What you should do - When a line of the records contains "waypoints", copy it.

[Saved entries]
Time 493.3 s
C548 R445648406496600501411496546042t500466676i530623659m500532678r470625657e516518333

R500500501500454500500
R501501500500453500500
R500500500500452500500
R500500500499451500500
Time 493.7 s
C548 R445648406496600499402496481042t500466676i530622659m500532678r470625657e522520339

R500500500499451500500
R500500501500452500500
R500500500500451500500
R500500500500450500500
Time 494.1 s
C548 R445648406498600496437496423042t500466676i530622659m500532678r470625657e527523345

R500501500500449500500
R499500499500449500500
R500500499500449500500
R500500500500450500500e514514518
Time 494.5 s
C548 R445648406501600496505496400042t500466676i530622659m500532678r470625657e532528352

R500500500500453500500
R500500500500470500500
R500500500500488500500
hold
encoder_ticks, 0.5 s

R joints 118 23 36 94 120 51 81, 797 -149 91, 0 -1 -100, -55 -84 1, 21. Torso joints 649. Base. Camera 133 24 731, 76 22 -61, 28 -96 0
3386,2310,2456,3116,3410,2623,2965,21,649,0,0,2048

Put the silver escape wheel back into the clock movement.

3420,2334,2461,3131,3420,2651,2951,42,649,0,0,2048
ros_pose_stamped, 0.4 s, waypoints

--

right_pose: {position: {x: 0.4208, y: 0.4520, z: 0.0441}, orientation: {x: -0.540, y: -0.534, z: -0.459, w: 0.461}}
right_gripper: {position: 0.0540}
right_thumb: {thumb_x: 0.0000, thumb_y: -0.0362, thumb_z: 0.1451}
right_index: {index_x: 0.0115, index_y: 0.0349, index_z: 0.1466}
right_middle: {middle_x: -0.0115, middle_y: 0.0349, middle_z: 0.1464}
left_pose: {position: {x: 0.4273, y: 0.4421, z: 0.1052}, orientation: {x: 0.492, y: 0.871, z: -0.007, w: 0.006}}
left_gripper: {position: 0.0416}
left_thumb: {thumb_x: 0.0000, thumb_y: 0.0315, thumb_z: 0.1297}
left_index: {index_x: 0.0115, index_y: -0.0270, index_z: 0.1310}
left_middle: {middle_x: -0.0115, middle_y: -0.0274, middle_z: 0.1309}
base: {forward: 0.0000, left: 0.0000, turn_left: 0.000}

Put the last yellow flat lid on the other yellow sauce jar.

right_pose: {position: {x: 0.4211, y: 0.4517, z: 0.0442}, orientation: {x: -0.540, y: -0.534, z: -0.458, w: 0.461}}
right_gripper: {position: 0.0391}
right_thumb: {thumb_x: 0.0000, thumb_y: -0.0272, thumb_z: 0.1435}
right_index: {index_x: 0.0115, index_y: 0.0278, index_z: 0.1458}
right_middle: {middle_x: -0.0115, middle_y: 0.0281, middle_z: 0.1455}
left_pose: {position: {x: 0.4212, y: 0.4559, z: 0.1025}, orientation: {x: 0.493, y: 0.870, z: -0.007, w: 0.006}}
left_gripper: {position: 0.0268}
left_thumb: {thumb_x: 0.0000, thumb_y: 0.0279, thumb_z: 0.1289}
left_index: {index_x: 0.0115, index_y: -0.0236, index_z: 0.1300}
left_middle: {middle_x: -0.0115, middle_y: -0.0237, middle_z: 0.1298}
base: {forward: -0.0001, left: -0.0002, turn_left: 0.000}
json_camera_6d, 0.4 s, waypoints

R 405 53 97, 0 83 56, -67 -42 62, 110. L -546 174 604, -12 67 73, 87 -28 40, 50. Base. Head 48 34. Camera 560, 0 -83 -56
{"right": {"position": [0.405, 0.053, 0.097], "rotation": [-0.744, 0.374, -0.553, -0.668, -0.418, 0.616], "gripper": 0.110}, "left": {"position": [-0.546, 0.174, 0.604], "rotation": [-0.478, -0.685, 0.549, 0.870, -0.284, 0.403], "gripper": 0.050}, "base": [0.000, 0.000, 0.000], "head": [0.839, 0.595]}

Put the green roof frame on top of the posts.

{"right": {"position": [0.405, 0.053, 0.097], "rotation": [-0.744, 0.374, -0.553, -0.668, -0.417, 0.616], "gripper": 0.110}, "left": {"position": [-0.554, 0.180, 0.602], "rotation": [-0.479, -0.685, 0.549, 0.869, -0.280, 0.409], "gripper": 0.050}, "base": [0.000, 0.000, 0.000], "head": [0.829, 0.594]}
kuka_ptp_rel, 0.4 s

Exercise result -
ros_pose_stamped, 0.4 s, waypoints
json_camera_6d, 0.4 s, waypoints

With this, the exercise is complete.